Now, let’s examine one other instance the place we filter our knowledge, however on this case, we wish to use the else
assertion. For instance, contemplate we have now a dictionary reporting some fruits and their costs. We wish to create a brand new dictionary the place costs increased than 10 are discounted by 10%. Here is how we are able to achieve this:
merchandise = {'apple': 1.0, 'banana': 5.0, 'orange': 15.0, 'pear': 10.0}
discounted_products = {fruit: worth * 0.9 if worth > 10 else worth for fruit, worth in merchandise.gadgets()}
print(discounted_products)
And we get:
{'apple': 1.0, 'banana': 5.0, 'orange': 13.5, 'pear': 10.0}
So, we have now utilized a ten% low cost to the worth of the orange (the one one with a worth increased than 10).
However we are able to do extra. Suppose, for instance, that we have saved some fruits with their costs once more. We wish to extract the identify of a specific fruit and its worth. For example, think about I really like apples; so I wish to understand how a lot they value. That is what we might do:
merchandise = {'apple': 1.0, 'banana': 0.5, 'orange': 1.5, 'pear': 0.75}
my_fruit = 'apple'
my_product = {fruit: worth for fruit, worth in merchandise.gadgets() if fruit == my_fruit}
Now we are able to iterate over the brand new dictionary:
for fruit, worth in my_product.gadgets():
print(f"My favourite fruit is {fruit} and it prices {worth}")
And we get:
My favourite fruit is apple and it prices 1.0
Creating Lookup Tables
A lookup desk is an array that maps enter with output values. So, it in some way approximates a mathematical perform.
Suppose we have now two dictionaries: one mapping names to emails and the opposite mapping names to cell phone numbers. We wish to create a lookup desk that maps the names to the telephone numbers. We are able to do it like so:
names_to_emails = {'Alice': '[email protected]', 'Bob': '[email protected]', 'Charlie': '[email protected]'}
emails_to_phones = {'[email protected]': '555-1234', '[email protected]': '555-5678', '[email protected]': '555-9012'}
names_to_phones = {identify: emails_to_phones[email] for identify, e mail in names_to_emails.gadgets()}
print(names_to_phones)
And we get:
{'Alice': '555-1234', 'Bob': '555-5678', 'Charlie': '555-9012'}
Creating Dictionaries from Pandas DataFrames
We are able to use dictionary comprehension to create dictionaries by retrieving knowledge from Pandas knowledge frames.

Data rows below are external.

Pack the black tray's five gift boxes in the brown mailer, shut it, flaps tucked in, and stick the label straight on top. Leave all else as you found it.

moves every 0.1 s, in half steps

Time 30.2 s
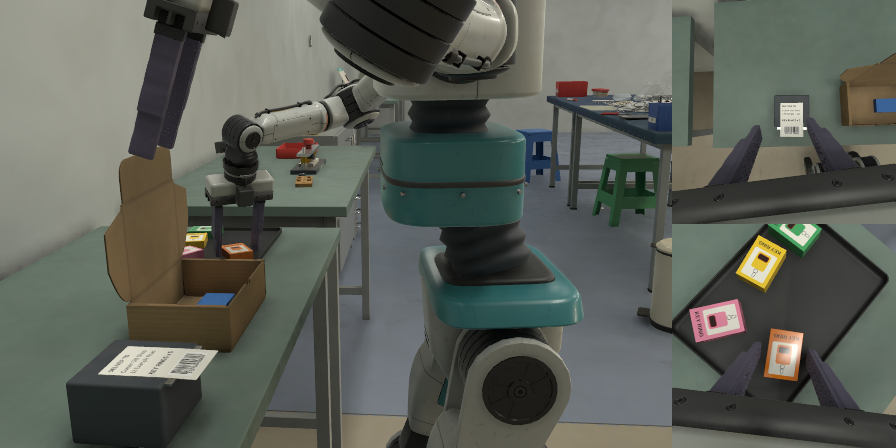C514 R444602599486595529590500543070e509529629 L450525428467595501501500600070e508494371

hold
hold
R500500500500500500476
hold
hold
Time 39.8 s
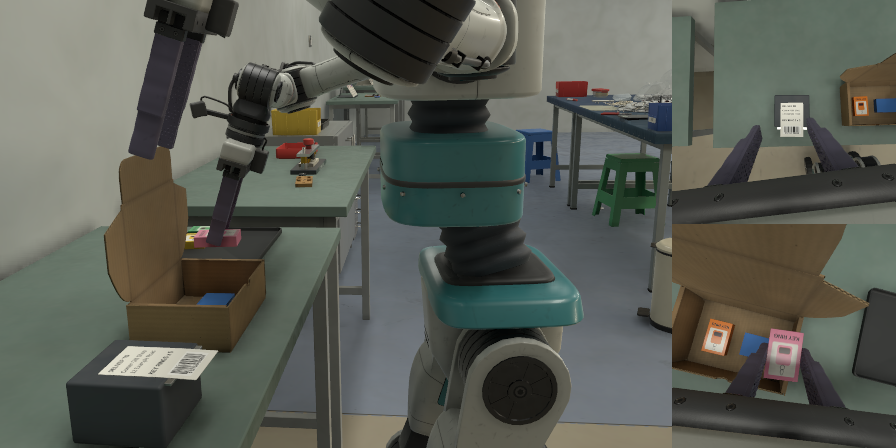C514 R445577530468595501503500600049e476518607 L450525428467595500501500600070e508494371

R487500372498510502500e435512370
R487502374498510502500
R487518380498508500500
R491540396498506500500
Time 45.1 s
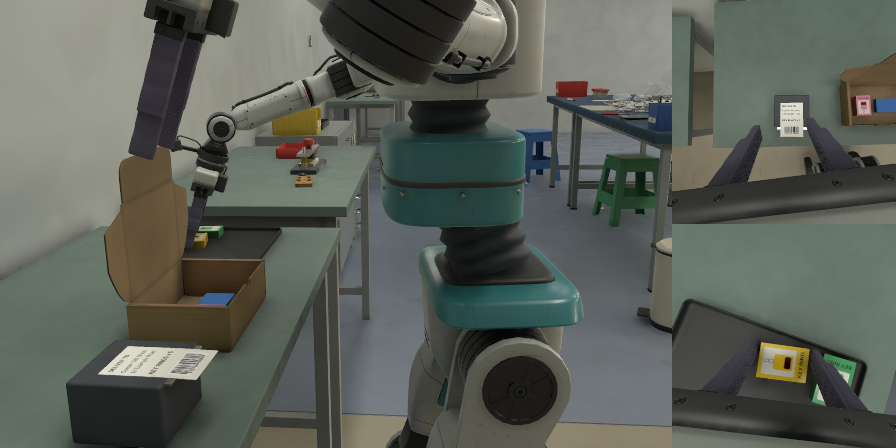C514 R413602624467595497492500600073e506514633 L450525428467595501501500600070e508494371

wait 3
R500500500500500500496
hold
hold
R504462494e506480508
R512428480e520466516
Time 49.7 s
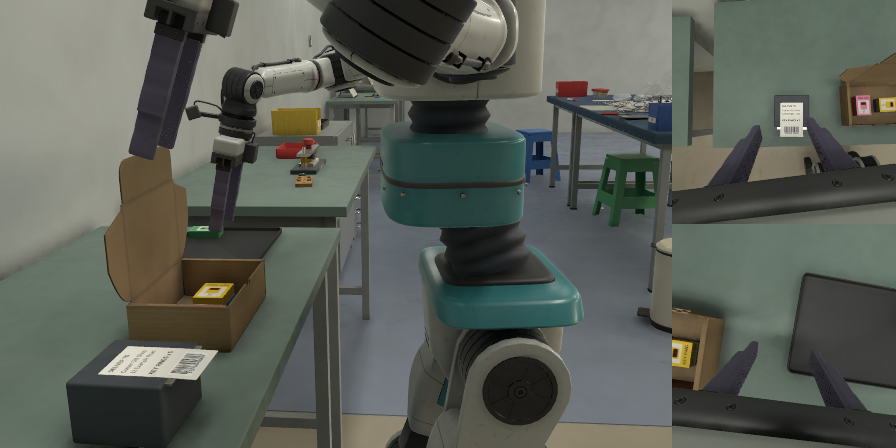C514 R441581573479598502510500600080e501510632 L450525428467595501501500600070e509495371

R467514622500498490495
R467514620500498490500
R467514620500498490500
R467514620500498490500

For instance, contemplate we have now an information body containing columns with names, ages, nations, and salaries of some folks. We are able to create a dictionary with names and ages like so:
import pandas as pd
df = pd.DataFrame({
'Title': ['John', 'Jane', 'Bob', 'Alice'],
'Age': [25, 30, 42, 35],
'Nation': ['USA', 'Canada', 'Australia', 'UK'],
'Wage': [50000, 60000, 70000, 80000]
})
name_age_dict = {identify: age for identify, age in zip(df['Name'], df['Age'])}
print(name_age_dict)
And we get:
{'John': 25, 'Jane': 30, 'Bob': 42, 'Alice': 35}
Creating Dictionaries from Lists and Tuples
We are able to use dictionary comprehension to create dictionaries by retrieving knowledge from lists and tuples. For instance, if we wish to retrieve some knowledge from two lists, we are able to write the next code:
names = ['John', 'Jane', 'Bob', 'Alice']
ages = [25, 30, 42, 35]
name_age_dict = {identify: age for identify, age in zip(names, ages)}
print(name_age_dict)
And we get:
{'John': 25, 'Jane': 30, 'Bob': 42, 'Alice': 35}
Observe: The code can be the identical in case we would use tuples reasonably than lists.
Conclusions
On this article, we have seen how dictionary comprehension can assist us in a wide range of sensible conditions, making it straightforward to create new dictionaries by retrieving knowledge from totally different sources. The brevity of comprehension makes creating dictionaries a easy and quick course of.